基于深度强化学习的虚拟机器人采摘路径避障规划

Obstacle Avoidance Planning of Virtual Robot Picking Path Based on Deep Reinforcement Learning

针对采摘机器人在野外作业环境中,面临采摘任务数量多,目标与障碍物位置具有随机性和不确定性等问题,提出一种基于深度强化学习的虚拟机器人采摘路径避障规划方法,实现机器人在大量且不确定任务情况下的快速轨迹规划。根据机器人本体物理结构设定虚拟机器人随机运动策略,通过对比分析不同网络输入观测值的优劣,结合实际采摘行为设置环境观测集合,作为网络的输入;引入人工势场法目标吸引和障碍排斥的思想建立奖惩函数,对虚拟机器人行为进行评价,提高避障成功率;针对人工势场法范围斥力影响最短路径规划的问题,提出了一种方向惩罚避障函数设置方法,将障碍物范围惩罚转换为单一方向惩罚,通过建立虚拟机器人运动碰撞模型,分析碰撞结果选择性给予方向惩罚,进一步优化了规划路径长度,提高采摘效率;在Unity内搭建仿真环境,使用MLAgents组件建立分布式近端策略优化算法及其与仿真环境的交互通信,对虚拟机器人进行采摘训练。仿真实验结果显示,不同位置障碍物设置情况下虚拟机器人完成采摘任务成功率达96.7%以上。在200次随机采摘实验中,方向惩罚避障函数方法采摘成功率为97.5%,比普通奖励函数方法提高了11个百分点,采摘轨迹规划平均耗时0.64 s/次,相较于基于人工势场法奖励函数方法降低了0.45 s/次,且在连续变动任务实验中具有更高的适应性和鲁棒性。研究结果表明,本系统能够高效引导虚拟机器人在避开障碍物的前提下快速到达随机采摘点,满足采摘任务要求,为真实机器人采摘路径规划提供理论与技术支撑。

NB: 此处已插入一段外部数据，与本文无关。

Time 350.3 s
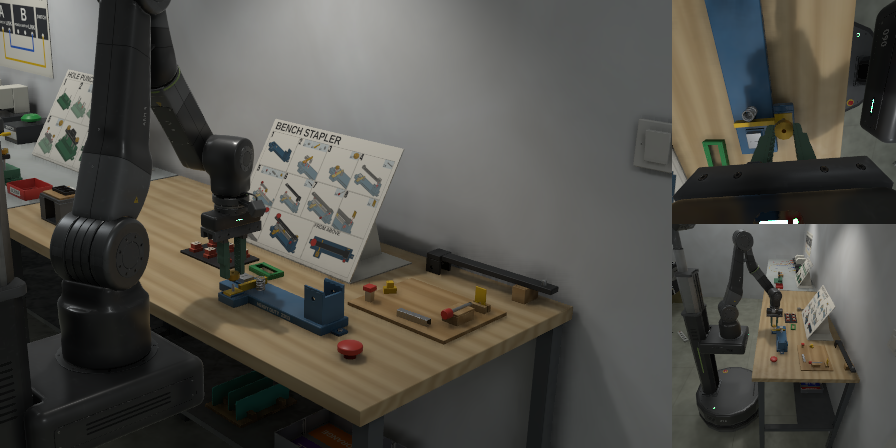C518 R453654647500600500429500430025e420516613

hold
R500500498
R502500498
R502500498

In the field environment,picking robots are faced with the problems of a large number of picking tasks,randomness and uncertainty in the positions of targets and obstacles,and so on.Traditional picking path planning methods usually use kinematics equations combined with the shortest path algorithm to solve them,while takes a lot of time to calculate in each planning.In order to improve the efficiency of trajectory planning to adapt to the field picking environment,a virtual robot picking path planning method based on deep reinforcement learning was proposed.Firstly,the virtual robot random action strategies were set according to the real robot physical structure,and the environment observation set was rationally set as the input of the network by analyzing the actual picking behavior.Establishing reward function with the reference to the idea of target attraction and obstacle rejection in artificial potential field method,which was used to evaluate the behavior of virtual robots and improve the success rate of obstacle avoidance.Aiming at the problem that the range repulsion of the artificial potential field method affected the shortest path planning,a directional penalty obstacle avoidance function setting method was proposed,which converted the obstacle range penalty into a single direction penalty.Besides,by establishing a virtual robot motion collision model,the direction penalties were giving selectively by analysis results of the model.Finally,a simulation environment in Unity was built,and the distributed proximal policy optimization algorithm was used to train the virtual robot.The simulation experiment results showed that the success rate of the virtual robot in completing the picking task was over 96.7%under the condition of obstacles in different positions.In 200 random picking experiments,the directional penalty obstacle avoidance function method had a picking success rate of 97.5%,which was 11 percentage points higher than the ordinary reward function method,and the picking trajectory planning took an average of 0.64 s/time,which was 0.45 s/time shorter than the artificial potential field method.The research results showed that the system can efficiently guide virtual robots to quickly reach random picking points under the premise of avoiding obstacles,and met the requirements of picking tasks,which provided theoretical and technical support for real robot picking path planning.